Washington State University researchers have developed an easy-to-use software program to identify drug-resistant genes in bacteria.
The program could make it easier to identify the deadly antimicrobial resistant bacteria that exist in the environment. Such superbugs annually cause more than 2.8 million difficult-to-treat pneumonia or bloodstream infections and 35,000 deaths in the U.S.
The researchers, including Ph.D. computer science graduate Abu Sayed Chowdhury, Shira Broschat in the School of Electrical Engineering and Computer Science, and Douglas Call in the Paul G. Allen School for Global Animal Health, report on their work in the journal Scientific Reports.
Antimicrobial resistance (AMR) occurs when bacteria or other microorganisms evolve their genetic make-up to overcome the drugs that are used to treat infections. Bacteria that cause staph or strep infections or diseases such as tuberculosis, malaria, and pneumonia have developed drug-resistant strains that make them increasingly difficult and sometimes impossible to treat. The problem is expected to worsen in future decades in terms of increased infections, deaths, and health costs as bacteria evolve to outsmart a limited number of antibiotic treatments.
As anti-microbial resistance becomes a threat worldwide, both economically and to public health, there is an urgent need to develop a tool for efficient prediction."
Abu Sayed Chowdhury, lead author on the paper
As large-scale genetic sequencing has become easier, researchers are looking for AMR genes in the environment. Researchers are interested in where microbes are living in soil and water and how they might spread and affect human health. While they are able to identify genes that are similar to AMR-resistant genes, they have been missing genes for resistance that aren't similar.
The WSU research team developed a machine-learning algorithm that uses features of AMR proteins rather than the similarity of gene sequences to identify AMR genes. The researchers used game theory, a tool that is used in several fields, especially economics, to model strategic interactions between game players, to help identify the AMR genes.
Using their machine learning algorithm and game theory approach, the researchers looked at the interactions of several features of the genetic material, including its structure and the physiochemical, evolutionary, and composition properties of protein sequences rather than simply sequence similarity.
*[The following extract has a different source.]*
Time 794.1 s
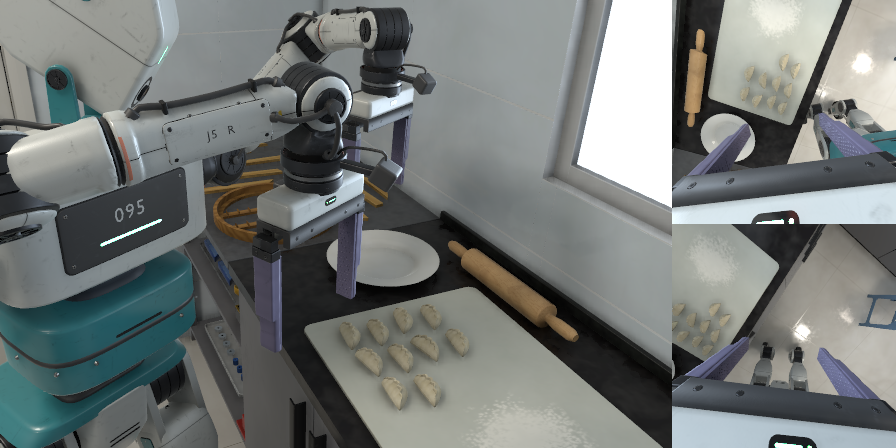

"Our software can be employed to analyze metagenomic data in greater depth than would be achieved by simple sequence matching algorithms," Chowdhury said. "This can be an important tool for better understanding the emergence of new antimicrobial resistance genes that eventually become clinically important."
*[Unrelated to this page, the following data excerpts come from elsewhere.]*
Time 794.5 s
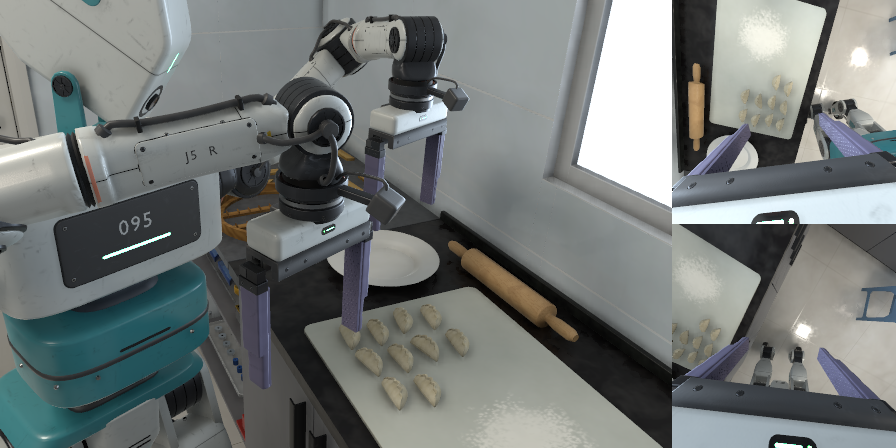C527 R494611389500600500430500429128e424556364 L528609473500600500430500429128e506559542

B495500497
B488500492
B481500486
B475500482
"The virtue of this program is that we can actually detect AMR in newly sequenced genomes," Broschat said. "It's a way of identifying AMR genes and their prevalence that might not otherwise have been found. That's really important."
The WSU team looked for resistance to two common antibiotics, bacitracin and vancomycin, that are used to treat a variety of infections, ranging from staph infections to Clostridium difficile. They were able to accurately classify resistant genes with up to 90 percent accuracy.
They have developed a software package that can be easily downloaded and used by other researchers to look for AMR in large pools of genetic material. The software can also be improved over time. While it's trained on currently available data, researchers will be able to re-train the algorithm as more data and sequences become available.
"You can bootstrap and improve the software as more positive data becomes available," Broschat said.
Chowdhury, A.S., et al. (2020) PARGT: a software tool for predicting antimicrobial resistance in bacteria. Scientific Reports. doi.org/10.1038/s41598-020-67949-9.